Among the microwave and MM-wave solid-state devices, IMPact Avalanche Transit Time (IMPATT) device has emerged as the most efficient and powerful source of MM-wave power. Most of the current research activities for MM-wave systems are focused on the design and development of IMPATT devices at MM-wave window frequencies, i.e., 35, 94, 140, 220 GHz, where atmospheric attenuation is relatively low. These devices are finding important applications in tracking radars, missile guidance, battle field communication, collision avoidance system and radiometers. IMPATT diodes based on Si, GaAs, InP have been experimentally realized to provide sufficient power at MM-wave frequencies. For realizing higher RF power (PRF) from an IMPATT device, one should choose a semiconductor material that has higher value of critical electric field (Ec), saturated drift velocity (vs) & thermal conductivity (K), since PRF from an IMPATT device is proportional to Ec 2.vs 2. The excellent material properties of WBG semiconductors suggest that WBG semiconductor based IMPATT devices are the future MM-wave sources. With the advent of new technologies for growth of SiC crystals, researchers are showing renewed interest in exploring the possibilities of extracting more power from SiC-based IMPATT devices. The experimental research on the development of SiC-IMPATTS is underway. On the other hand, IMPATT device technology based on Si is well established over a wide frequency range. The authors have therefore chosen Si/SiCbased hetero-structure IMPATT diodes, to simulate the large signal properties of the device at W-band (75-110GHz). The authors have developed a generalized technique based on self-consistentmodel for large-signal simulation of SiC DDR IMPATT devices.

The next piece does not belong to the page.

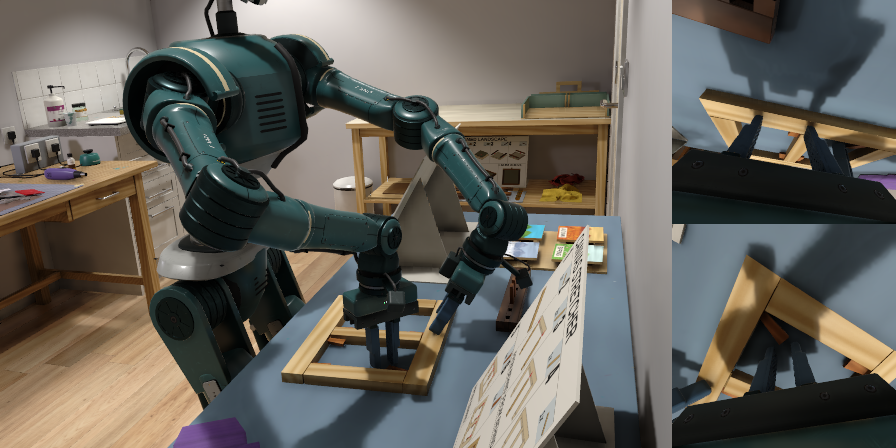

Several methods for the large-signal analysis of IMPATTs and other negative resistance devices are reported in the literature [1-5]. Earlier reported large-signal modelling are basically analytical modelling of Read-diodes with some simplifications and restrictive assumptions, such as, equal carrier velocities, ionization rates of electrons and holes, punched through depletion layer boundaries, non-inclusion of mobile space charge effects. Consequently in their analysis, the generated power increases monotonically with the increasing RF amplitudes i.e. those analyses do not exhibit saturation effects and this constitutes an important limitation in applying those type of models. The authors have assumed a sinusoidal current at the input of the Si/SiC double drift device and obtained the corresponding voltage response to calculate the device impedance. In the present paper the author has formulated a simple and generalized method for large-signal simulation of Si/SiC IMPATTs at 94 GHz based on current excitation at the input of the device. The large-signal impedance as a function of frequency has been obtained by considering the fundamental frequency and higher harmonic terms.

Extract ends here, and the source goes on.